中国、驚異の情報革命はいかに実現したか(2)

Ⅳ. 通信機器産業をリードした華為技術社


 1. 華為技術有限公司の目覚ましい発展
  ー世界最大・最強の通信機器メーカー
  ーたった30年の歴史で世界のトップへ
  ー次世代通信5G技術では世界をリード
  ーユニークな経営・人材管理戦略で注目


 2. 華為技術有限公司の発展略史
  ー1987創業以来、今日までの32年の歴史を概観
  ー創業者、任正非氏。
   ・ 1944 貴州省安順市に生まれる。貧困地域。両親は学校教師。7人の子供を学校に
     通わせるため、満足に食事もできない貧困生活。
   ・1963 高校卒業後、重慶建築工程学院(現、重慶大学)に進む。
   ・1966 文化大革命の衝撃:両親は教師だったので、教育批判の標的にされ、牛小屋(反革
    命派の牢獄)に投獄、革命支持派だったが理解されず、思想改造追求で三角帽で吊し上げ
    られる10年悲惨な期間。この不条理は任氏の人生観におそらく強烈な影響。
   ・1970 人民解放軍工兵部隊入隊。父親問題で共産党に入党できず。
   ・1983 軍の非戦闘部門の規模縮小で所属部門は解散。退役。
    任氏は電子企業でセールスマネジャー。しかし商売を知らぬ悲しさ。TV売買をめぐる
    詐欺に巻き込まれ、責任を取って退任
  ー創業の苦労
・1987、任氏を中心に6人の共同出資者で資本金2万1000元(約31万円)、従業員14の 
    民間企業として深圳市で「華為技術有限公司」設立。当初は脂肪低減薬や墓石も販売。

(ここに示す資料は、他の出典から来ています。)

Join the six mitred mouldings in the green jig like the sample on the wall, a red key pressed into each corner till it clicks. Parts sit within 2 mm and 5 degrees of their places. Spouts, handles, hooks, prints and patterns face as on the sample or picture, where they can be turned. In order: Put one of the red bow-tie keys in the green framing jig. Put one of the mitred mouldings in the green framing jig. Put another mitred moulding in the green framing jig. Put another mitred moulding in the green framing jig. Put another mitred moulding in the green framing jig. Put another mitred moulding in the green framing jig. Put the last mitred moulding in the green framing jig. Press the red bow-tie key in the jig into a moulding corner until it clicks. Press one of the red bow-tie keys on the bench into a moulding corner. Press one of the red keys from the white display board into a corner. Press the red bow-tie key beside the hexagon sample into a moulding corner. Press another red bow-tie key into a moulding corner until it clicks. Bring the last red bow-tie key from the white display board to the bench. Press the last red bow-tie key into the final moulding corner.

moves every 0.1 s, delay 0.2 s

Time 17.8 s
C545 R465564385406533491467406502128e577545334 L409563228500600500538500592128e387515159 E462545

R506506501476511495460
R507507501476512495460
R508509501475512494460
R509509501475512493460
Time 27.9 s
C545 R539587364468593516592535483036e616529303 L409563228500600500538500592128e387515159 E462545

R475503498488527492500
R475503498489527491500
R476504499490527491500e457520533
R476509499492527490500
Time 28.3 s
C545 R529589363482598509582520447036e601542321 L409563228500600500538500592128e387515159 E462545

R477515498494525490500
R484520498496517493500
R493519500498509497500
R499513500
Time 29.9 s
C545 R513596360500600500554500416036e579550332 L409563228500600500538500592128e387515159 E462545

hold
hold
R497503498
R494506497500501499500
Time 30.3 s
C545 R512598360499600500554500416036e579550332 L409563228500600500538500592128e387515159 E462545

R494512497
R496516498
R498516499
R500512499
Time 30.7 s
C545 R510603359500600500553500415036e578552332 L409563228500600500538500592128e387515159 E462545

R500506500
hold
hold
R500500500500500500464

   ・1988遼寧省のある農村の電信局長の紹介。香港の交換機メーカー康力公司の輸入代理店
    この香港企業が買収され、HWの代理店権利消失。
   ・1989、代理店からメーカーへの転換を決断。製造当初は部品すべてを他社から入手。
    その内簡単な部品は自主製造。2年後には主要部品は自主開発。
   ・任氏、交換機の技術はデジタルが主流になることを直感。デジタル交換機の製造決意。
  ー局用デジタル交換機自主開発
   ・1993に局用デジタル交換機の自主開発成功。1994から本格販売開始。    
    当時、通信機メーカー200社ほど。しかし局用デジタル交換機を自主開発したのは5社。

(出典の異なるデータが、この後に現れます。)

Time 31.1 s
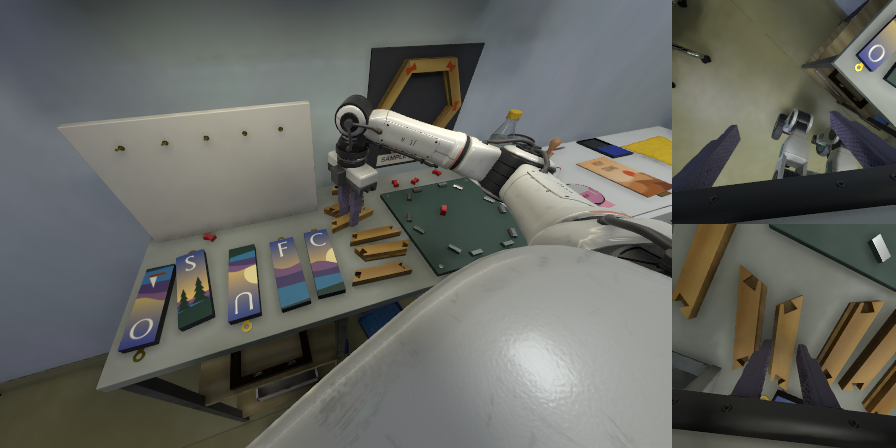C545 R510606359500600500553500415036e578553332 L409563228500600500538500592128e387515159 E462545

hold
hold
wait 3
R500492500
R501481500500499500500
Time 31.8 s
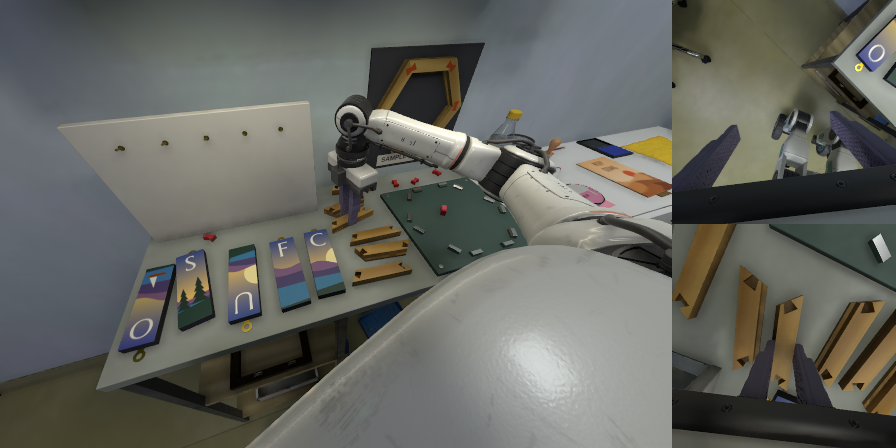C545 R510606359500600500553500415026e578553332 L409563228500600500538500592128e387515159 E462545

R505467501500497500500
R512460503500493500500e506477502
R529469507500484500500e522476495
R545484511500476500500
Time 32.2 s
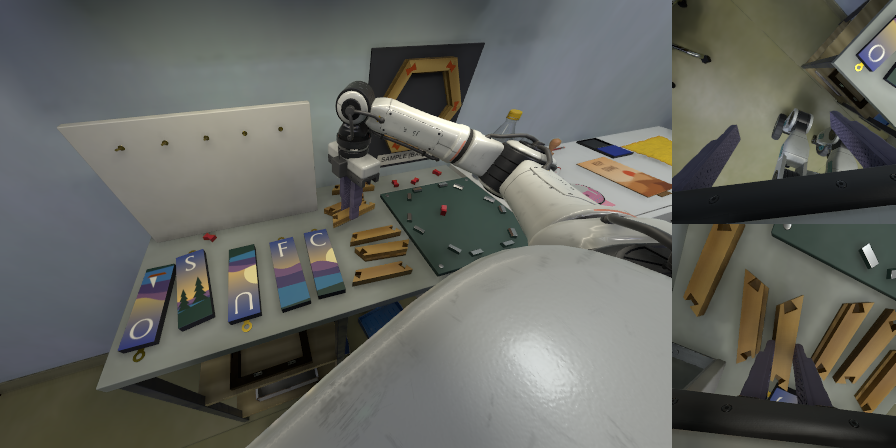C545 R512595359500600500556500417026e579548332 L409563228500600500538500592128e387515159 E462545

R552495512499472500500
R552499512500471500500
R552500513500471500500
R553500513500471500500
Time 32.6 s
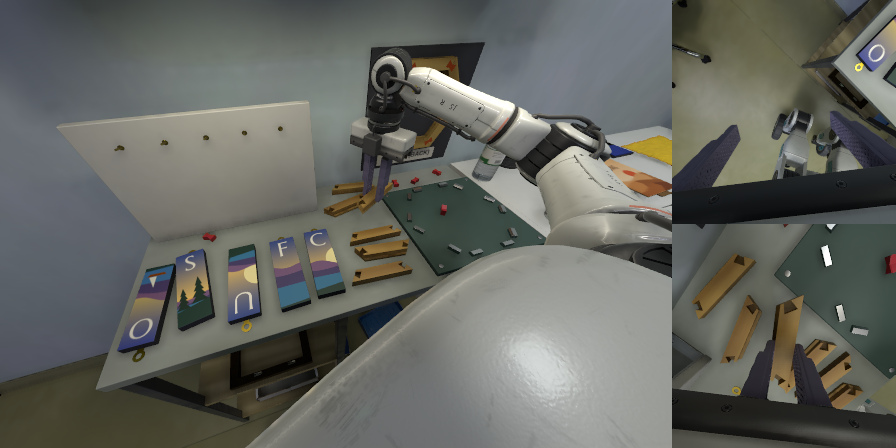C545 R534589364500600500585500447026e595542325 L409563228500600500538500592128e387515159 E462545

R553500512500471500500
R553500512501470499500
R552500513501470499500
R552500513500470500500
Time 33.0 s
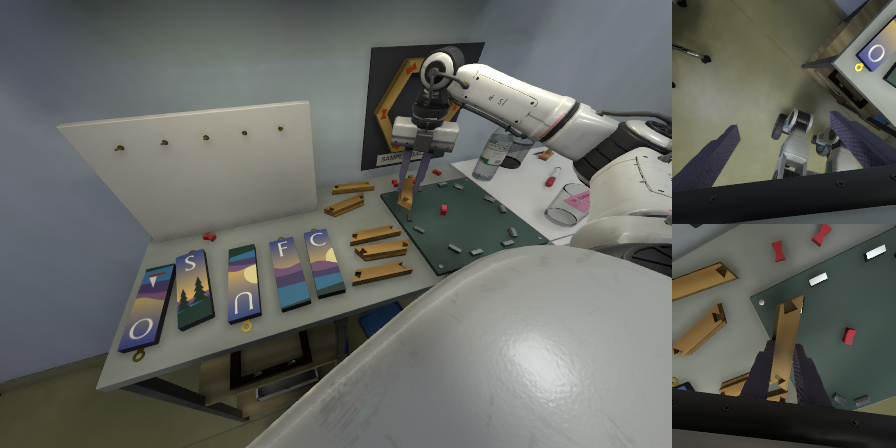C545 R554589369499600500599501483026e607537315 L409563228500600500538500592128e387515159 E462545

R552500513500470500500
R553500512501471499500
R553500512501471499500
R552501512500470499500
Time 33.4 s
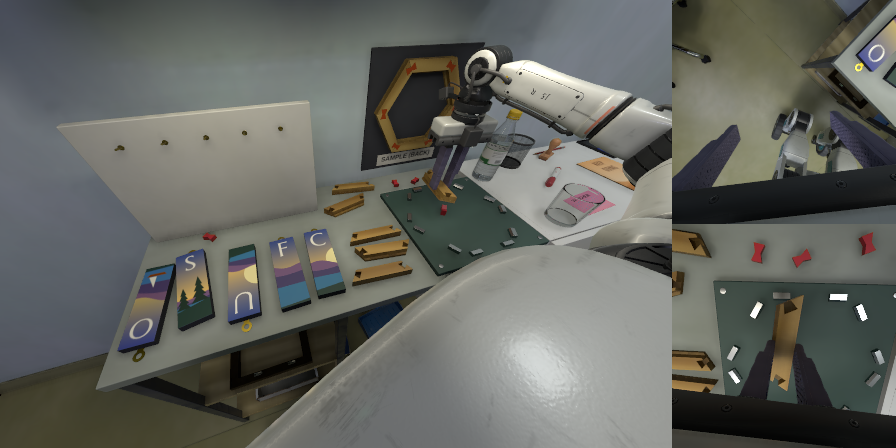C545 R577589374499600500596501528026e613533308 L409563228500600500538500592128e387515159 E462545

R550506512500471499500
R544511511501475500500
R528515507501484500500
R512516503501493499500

    創業期に農村部に派遣され、苦しい経験をした仲間が後のHWの幹部に。後の製販融合
    研究開発体制は、創業期の小さな組織が有していた研究開発・製造・販売の一体性の
    発展とも言える。局用交換機の技術ははるかに複雑。研究開発費は巨額。
   ・1992、任氏は構内用交換機で得た利益の大半を、局用交換機の研究開発に投資する決断。
  ー自主開発支える人材確保
   ・デジタル交換機の基幹技術はソフトウェア。優秀なソフトウェア研究開発技術者が鍵。

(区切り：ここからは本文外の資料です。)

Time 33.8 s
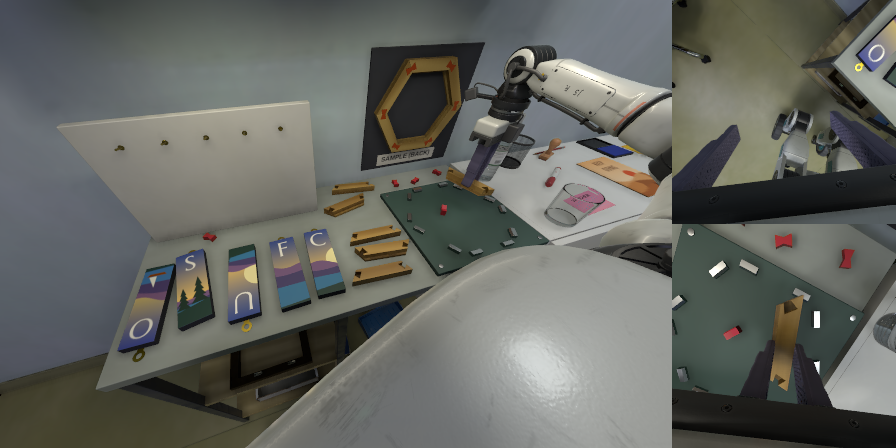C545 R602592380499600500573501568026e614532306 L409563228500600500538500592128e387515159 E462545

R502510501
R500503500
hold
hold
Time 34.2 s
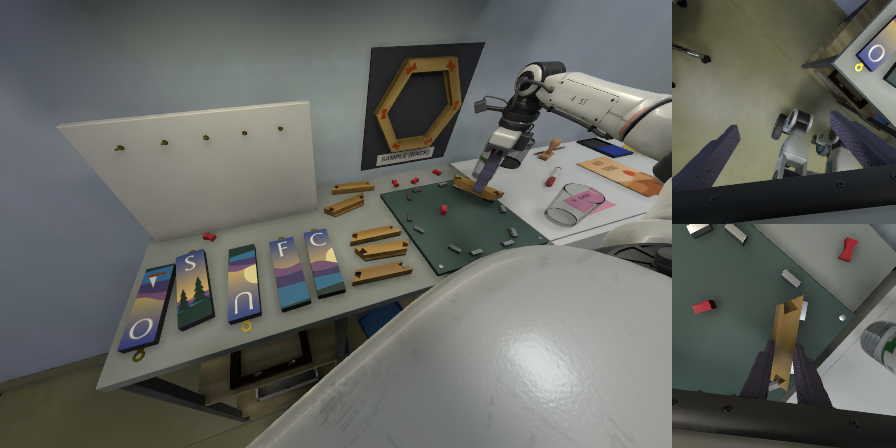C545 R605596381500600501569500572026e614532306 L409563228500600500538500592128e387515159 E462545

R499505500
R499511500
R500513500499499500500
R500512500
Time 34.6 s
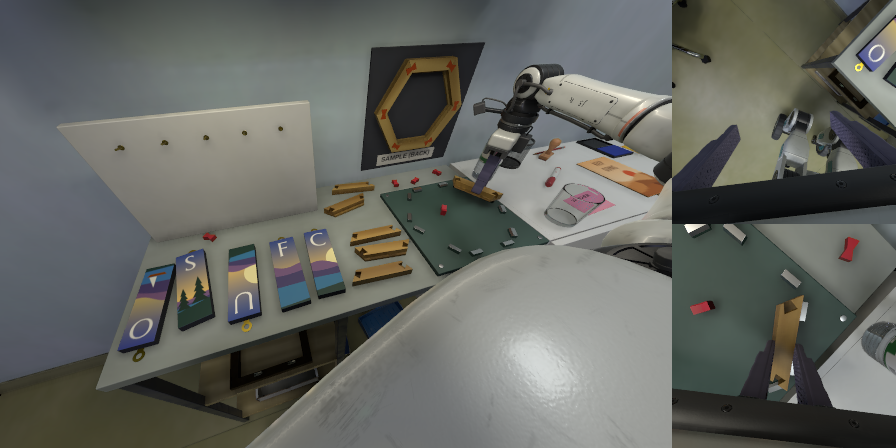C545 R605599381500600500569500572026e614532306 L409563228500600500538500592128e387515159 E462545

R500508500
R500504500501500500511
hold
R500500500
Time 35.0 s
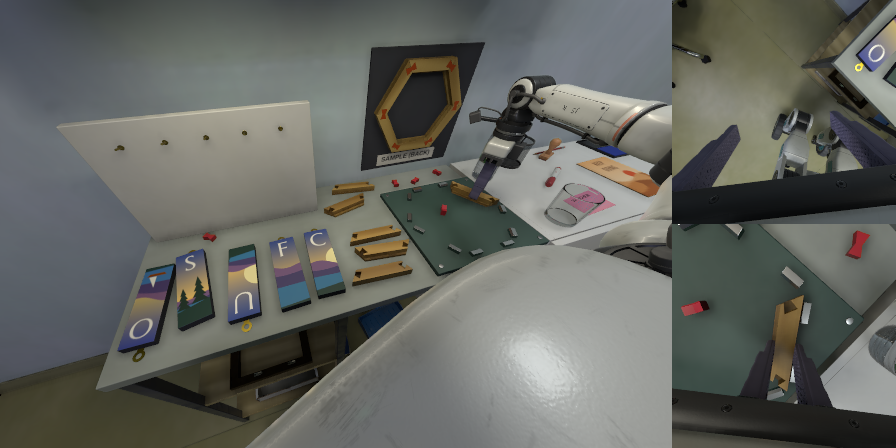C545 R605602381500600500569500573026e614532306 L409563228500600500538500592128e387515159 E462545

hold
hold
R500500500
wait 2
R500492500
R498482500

   ・自主開発のために任氏は華中科技大学や清華大学等に技術提携を働きかけるとともに
    人材の誘致を進めた。郭平は、華中科技大学の教授がHWを訪問した時に連れてきた
    卒業仕立ての青年。任氏に口説かれてHWの技術者に。彼はその後、華中科技大学の優秀
    な人材の周旋人役割も。
   ・HWの研究部門の責任者になった鄭宝用は、当時、清華大学教授とHWが締結した共同
    開発で派遣されてきた学生。華中科技大を卒業後そこで教師、1989に清華大学で博士
    課程に合格したが、博士を諦めてHWで開発責任者に。
   ・HWはさらに多くの優秀人材を誘致。その手段は破格の給料。元幹部の劉氏「上海交通
    大学教師の給料月給400元、HWは大卒新人1000元、修士1500、博士2000元。
    実績ある技術者には6000元も。
   ・全国の通信関係の教師と人脈。有能な技術者の人脈も徹底活用して人材集め。
  ー製品多角化へ飛躍
   ・2000年代初頭、パケット交換方式が主流になることを見越してルーター製品化。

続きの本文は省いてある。